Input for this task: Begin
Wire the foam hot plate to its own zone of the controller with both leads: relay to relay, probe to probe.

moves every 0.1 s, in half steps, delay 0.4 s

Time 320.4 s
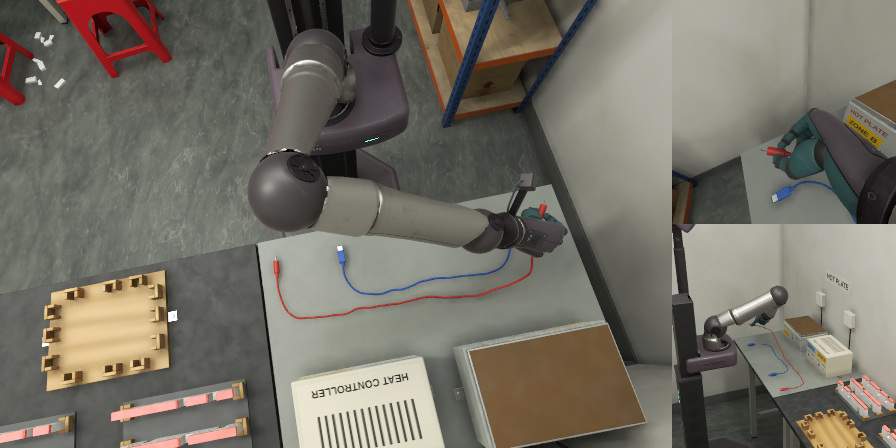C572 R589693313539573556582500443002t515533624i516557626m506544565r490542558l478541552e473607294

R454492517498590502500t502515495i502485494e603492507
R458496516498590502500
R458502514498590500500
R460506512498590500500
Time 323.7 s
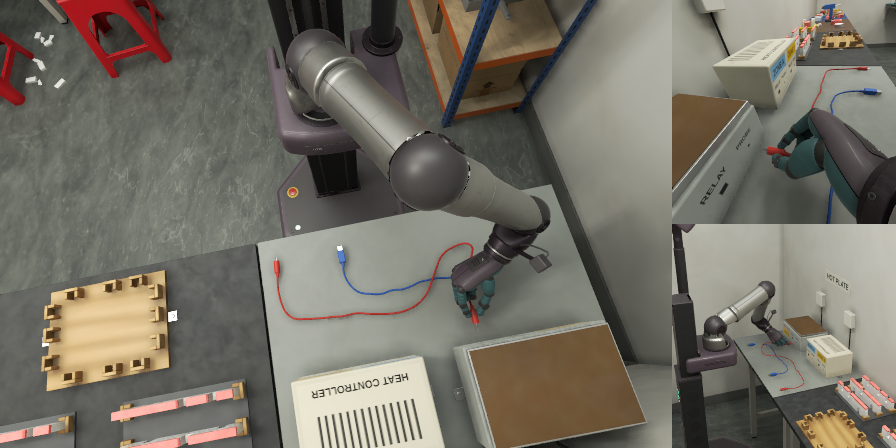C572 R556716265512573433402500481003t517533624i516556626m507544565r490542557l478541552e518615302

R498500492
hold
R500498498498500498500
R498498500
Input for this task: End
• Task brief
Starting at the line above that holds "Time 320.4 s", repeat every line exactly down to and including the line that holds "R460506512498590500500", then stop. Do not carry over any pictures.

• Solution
Time 320.4 s
C572 R589693313539573556582500443002t515533624i516557626m506544565r490542558l478541552e473607294

R454492517498590502500t502515495i502485494e603492507
R458496516498590502500
R458502514498590500500
R460506512498590500500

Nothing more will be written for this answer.